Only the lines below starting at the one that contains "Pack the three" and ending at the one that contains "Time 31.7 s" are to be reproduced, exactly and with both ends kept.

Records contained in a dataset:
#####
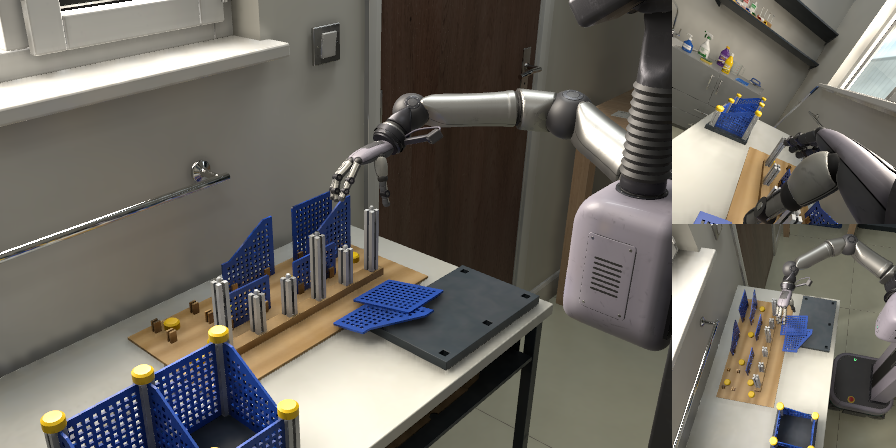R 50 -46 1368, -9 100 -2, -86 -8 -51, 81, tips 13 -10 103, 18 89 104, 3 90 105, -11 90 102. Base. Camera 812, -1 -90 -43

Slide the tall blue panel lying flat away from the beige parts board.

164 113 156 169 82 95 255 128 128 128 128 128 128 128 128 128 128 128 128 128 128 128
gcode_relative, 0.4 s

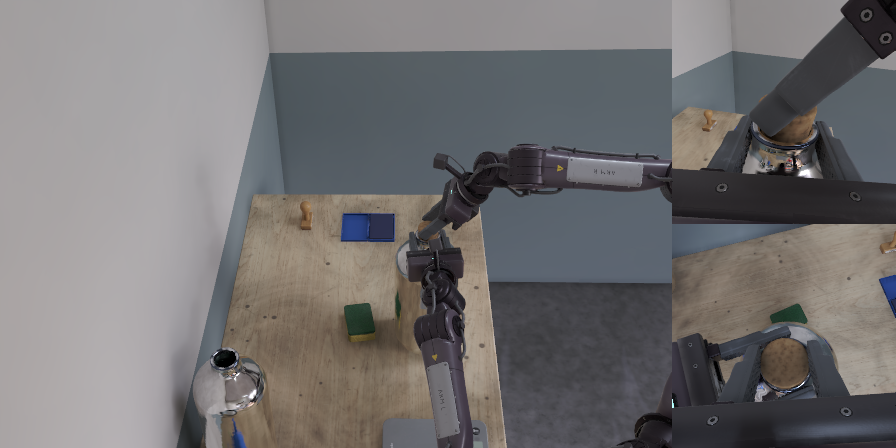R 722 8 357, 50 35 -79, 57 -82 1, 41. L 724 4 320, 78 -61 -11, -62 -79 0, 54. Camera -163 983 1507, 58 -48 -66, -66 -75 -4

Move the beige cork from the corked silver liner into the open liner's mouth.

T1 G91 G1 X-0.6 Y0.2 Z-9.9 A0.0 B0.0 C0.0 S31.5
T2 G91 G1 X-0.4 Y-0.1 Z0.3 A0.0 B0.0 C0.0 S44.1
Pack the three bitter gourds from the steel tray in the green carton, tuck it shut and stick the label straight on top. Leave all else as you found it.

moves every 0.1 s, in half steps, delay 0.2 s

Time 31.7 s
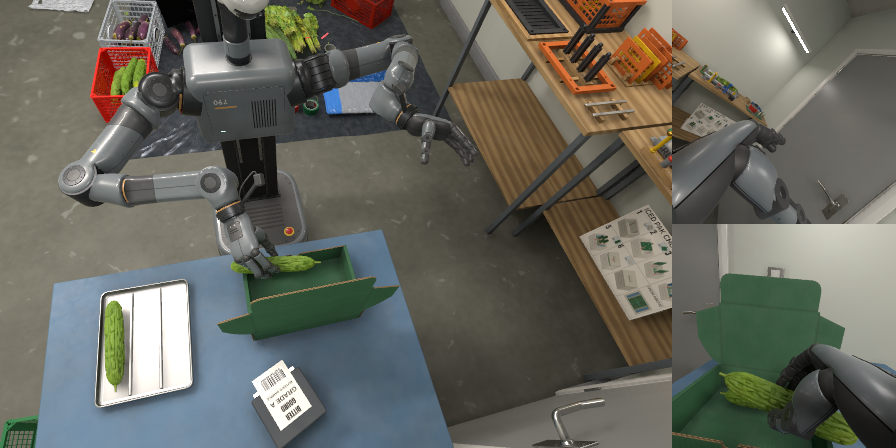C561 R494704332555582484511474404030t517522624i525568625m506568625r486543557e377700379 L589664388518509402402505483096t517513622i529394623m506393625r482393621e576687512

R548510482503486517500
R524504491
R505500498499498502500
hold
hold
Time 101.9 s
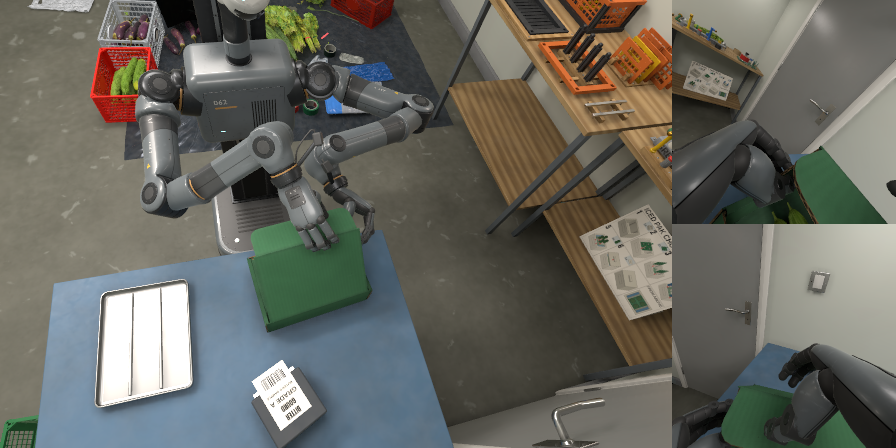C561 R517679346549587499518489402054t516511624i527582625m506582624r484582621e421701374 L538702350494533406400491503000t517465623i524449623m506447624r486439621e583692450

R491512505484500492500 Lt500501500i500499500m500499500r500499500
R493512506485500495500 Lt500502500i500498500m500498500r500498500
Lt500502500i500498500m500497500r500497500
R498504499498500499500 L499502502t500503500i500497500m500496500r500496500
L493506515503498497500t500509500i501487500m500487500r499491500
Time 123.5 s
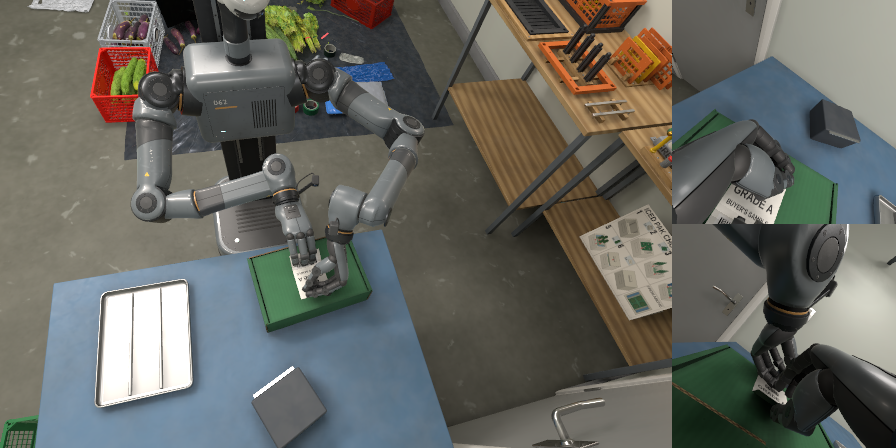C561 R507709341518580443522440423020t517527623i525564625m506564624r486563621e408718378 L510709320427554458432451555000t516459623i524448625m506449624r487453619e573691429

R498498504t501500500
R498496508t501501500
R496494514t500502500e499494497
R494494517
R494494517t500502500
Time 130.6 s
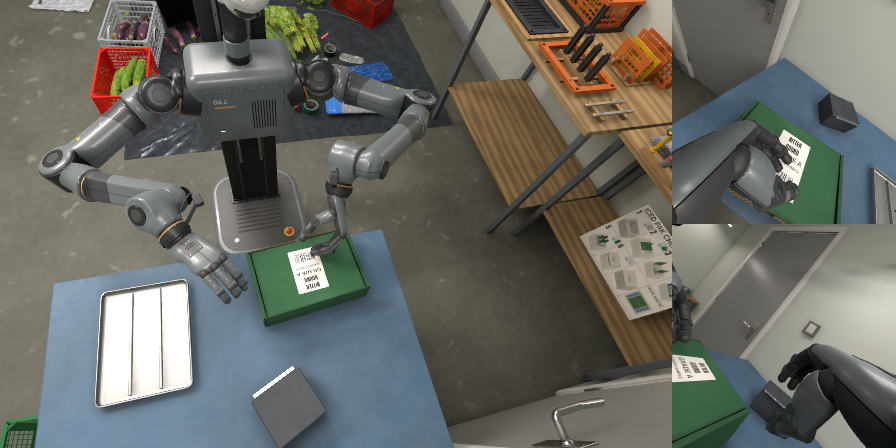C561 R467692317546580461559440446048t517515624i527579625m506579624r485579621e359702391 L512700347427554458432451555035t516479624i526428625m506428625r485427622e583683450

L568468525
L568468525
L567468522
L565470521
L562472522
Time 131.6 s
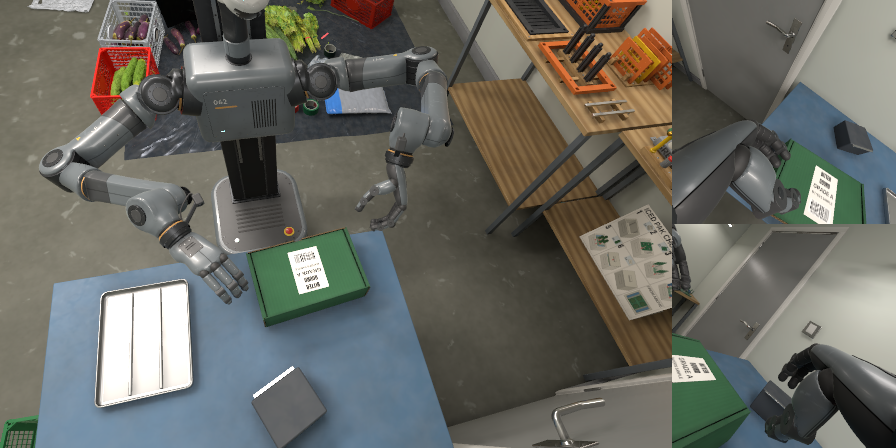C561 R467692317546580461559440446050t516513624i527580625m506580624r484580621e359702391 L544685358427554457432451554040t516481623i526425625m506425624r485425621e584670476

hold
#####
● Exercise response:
Pack the three bitter gourds from the steel tray in the green carton, tuck it shut and stick the label straight on top. Leave all else as you found it.

moves every 0.1 s, in half steps, delay 0.2 s

Time 31.7 s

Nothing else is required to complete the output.